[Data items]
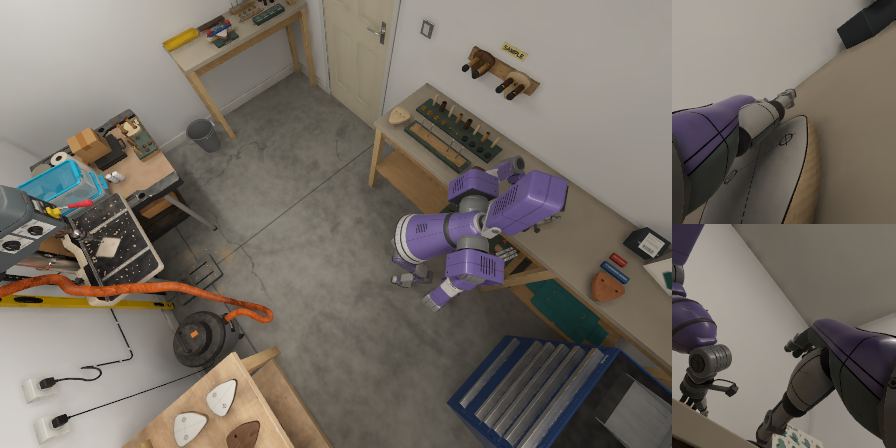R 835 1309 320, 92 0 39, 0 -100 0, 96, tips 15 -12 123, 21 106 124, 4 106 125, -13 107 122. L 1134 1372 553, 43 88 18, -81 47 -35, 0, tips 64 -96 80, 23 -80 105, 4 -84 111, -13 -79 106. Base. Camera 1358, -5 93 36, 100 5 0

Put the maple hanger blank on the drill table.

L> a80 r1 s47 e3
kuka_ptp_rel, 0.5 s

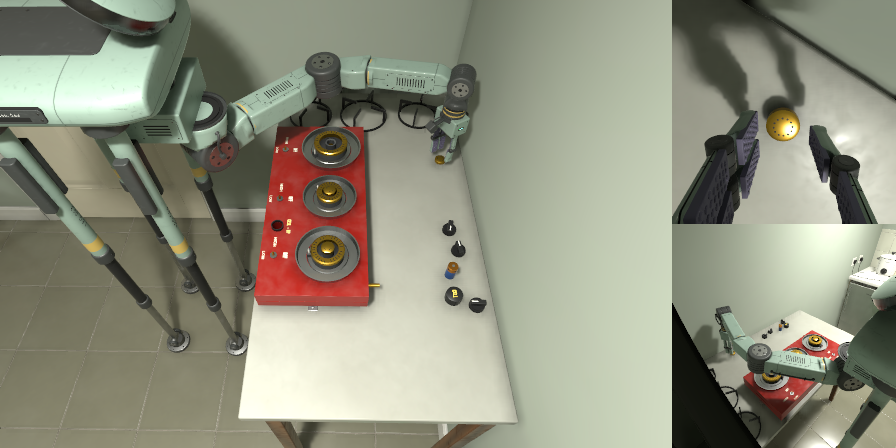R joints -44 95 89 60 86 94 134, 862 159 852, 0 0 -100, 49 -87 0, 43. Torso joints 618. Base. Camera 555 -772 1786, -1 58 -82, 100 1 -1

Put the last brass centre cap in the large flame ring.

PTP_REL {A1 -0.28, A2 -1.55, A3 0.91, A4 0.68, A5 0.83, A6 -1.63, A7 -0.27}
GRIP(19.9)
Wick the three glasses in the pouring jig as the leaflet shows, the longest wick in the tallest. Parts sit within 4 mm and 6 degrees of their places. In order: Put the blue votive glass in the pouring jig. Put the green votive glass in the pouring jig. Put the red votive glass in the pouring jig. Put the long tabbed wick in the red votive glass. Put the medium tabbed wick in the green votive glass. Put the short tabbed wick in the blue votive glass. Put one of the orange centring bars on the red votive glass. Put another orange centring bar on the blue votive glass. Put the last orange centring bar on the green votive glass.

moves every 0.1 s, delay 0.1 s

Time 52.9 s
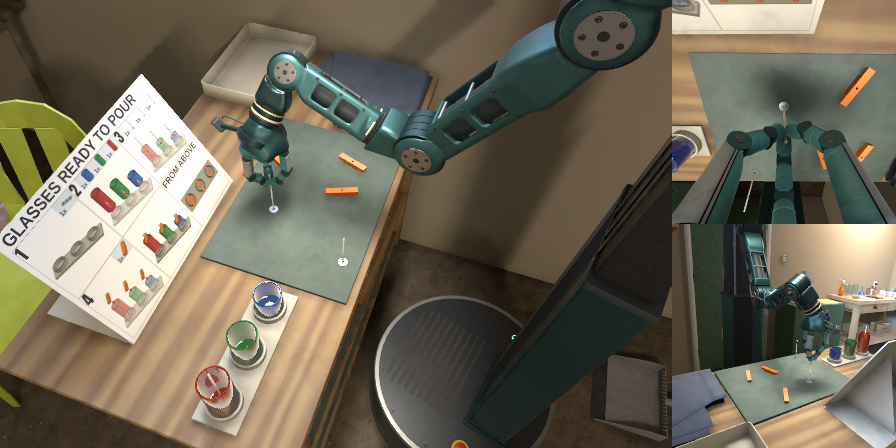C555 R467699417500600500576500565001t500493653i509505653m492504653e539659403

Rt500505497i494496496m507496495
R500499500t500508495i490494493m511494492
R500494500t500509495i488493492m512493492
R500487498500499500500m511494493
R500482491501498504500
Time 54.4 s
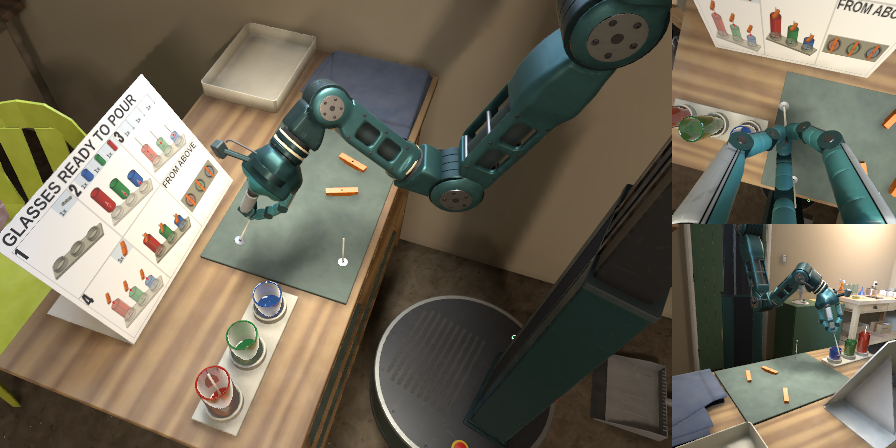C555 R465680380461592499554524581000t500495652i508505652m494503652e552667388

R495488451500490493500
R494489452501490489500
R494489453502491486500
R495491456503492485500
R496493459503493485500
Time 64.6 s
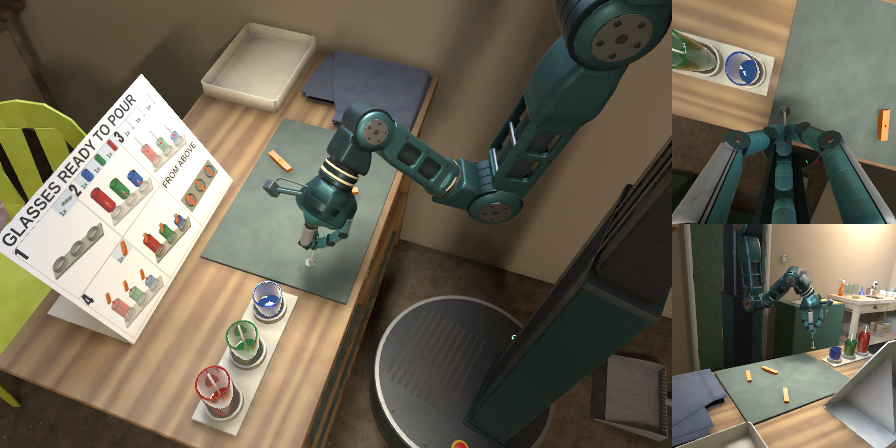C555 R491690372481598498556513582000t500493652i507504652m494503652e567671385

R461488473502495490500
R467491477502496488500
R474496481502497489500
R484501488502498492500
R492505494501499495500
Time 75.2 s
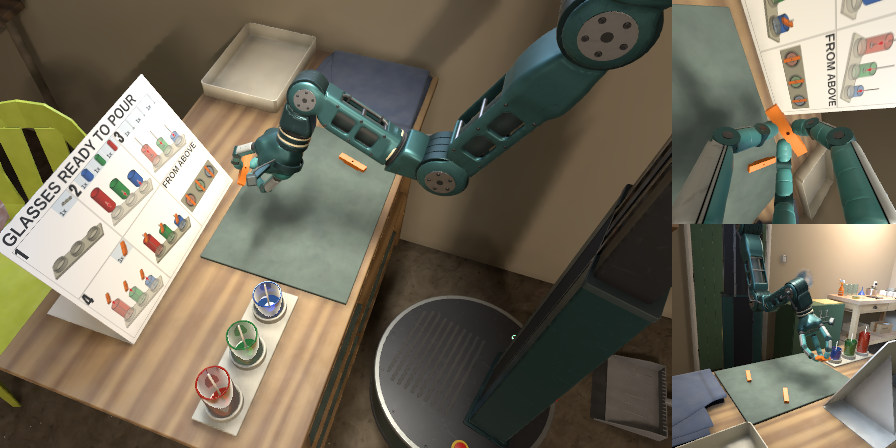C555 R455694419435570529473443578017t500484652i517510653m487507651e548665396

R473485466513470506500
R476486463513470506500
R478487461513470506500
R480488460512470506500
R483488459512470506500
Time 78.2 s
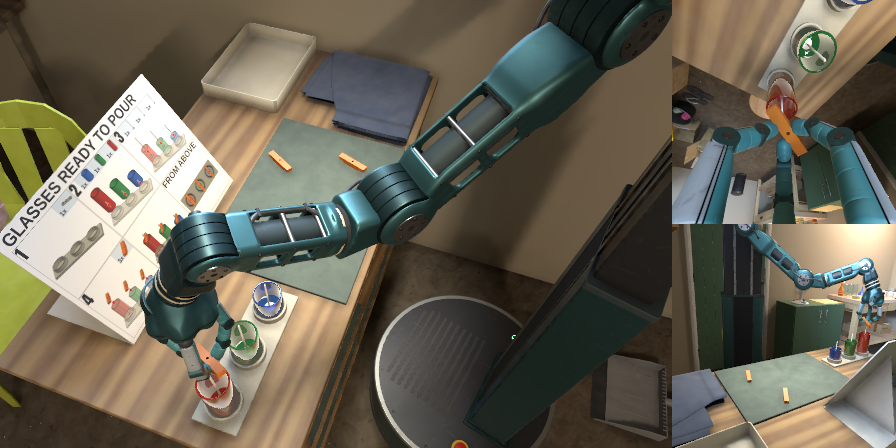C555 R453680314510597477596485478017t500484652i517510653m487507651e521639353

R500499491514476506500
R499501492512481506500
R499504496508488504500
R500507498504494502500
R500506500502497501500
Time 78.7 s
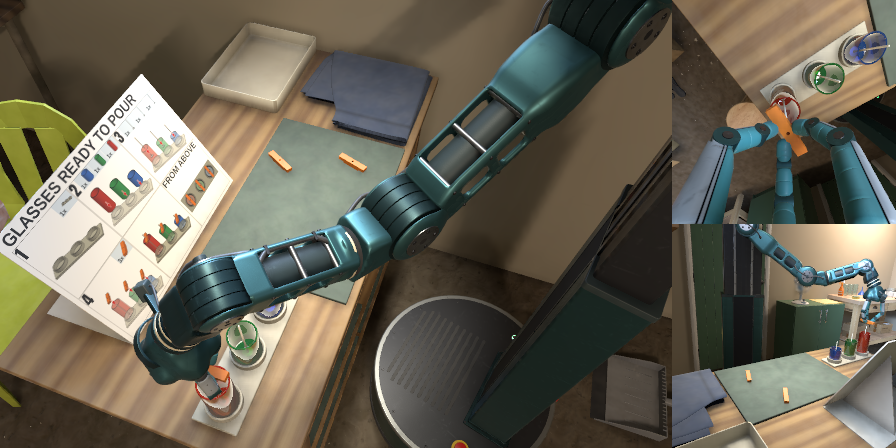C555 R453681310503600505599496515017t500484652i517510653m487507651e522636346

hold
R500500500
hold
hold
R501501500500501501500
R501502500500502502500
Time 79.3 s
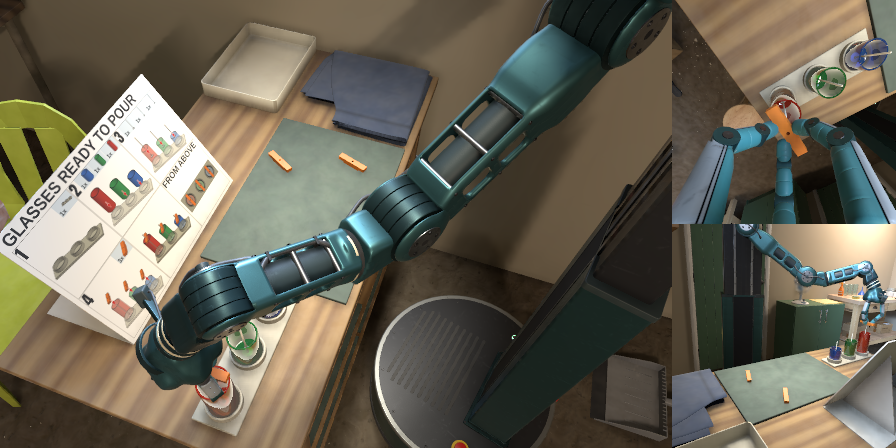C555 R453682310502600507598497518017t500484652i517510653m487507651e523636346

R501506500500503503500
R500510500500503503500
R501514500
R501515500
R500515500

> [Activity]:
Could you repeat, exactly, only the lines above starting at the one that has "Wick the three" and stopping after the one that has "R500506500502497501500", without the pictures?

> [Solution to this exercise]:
Wick the three glasses in the pouring jig as the leaflet shows, the longest wick in the tallest. Parts sit within 4 mm and 6 degrees of their places. In order: Put the blue votive glass in the pouring jig. Put the green votive glass in the pouring jig. Put the red votive glass in the pouring jig. Put the long tabbed wick in the red votive glass. Put the medium tabbed wick in the green votive glass. Put the short tabbed wick in the blue votive glass. Put one of the orange centring bars on the red votive glass. Put another orange centring bar on the blue votive glass. Put the last orange centring bar on the green votive glass.

moves every 0.1 s, delay 0.1 s

Time 52.9 s
C555 R467699417500600500576500565001t500493653i509505653m492504653e539659403

Rt500505497i494496496m507496495
R500499500t500508495i490494493m511494492
R500494500t500509495i488493492m512493492
R500487498500499500500m511494493
R500482491501498504500
Time 54.4 s
C555 R465680380461592499554524581000t500495652i508505652m494503652e552667388

R495488451500490493500
R494489452501490489500
R494489453502491486500
R495491456503492485500
R496493459503493485500
Time 64.6 s
C555 R491690372481598498556513582000t500493652i507504652m494503652e567671385

R461488473502495490500
R467491477502496488500
R474496481502497489500
R484501488502498492500
R492505494501499495500
Time 75.2 s
C555 R455694419435570529473443578017t500484652i517510653m487507651e548665396

R473485466513470506500
R476486463513470506500
R478487461513470506500
R480488460512470506500
R483488459512470506500
Time 78.2 s
C555 R453680314510597477596485478017t500484652i517510653m487507651e521639353

R500499491514476506500
R499501492512481506500
R499504496508488504500
R500507498504494502500
R500506500502497501500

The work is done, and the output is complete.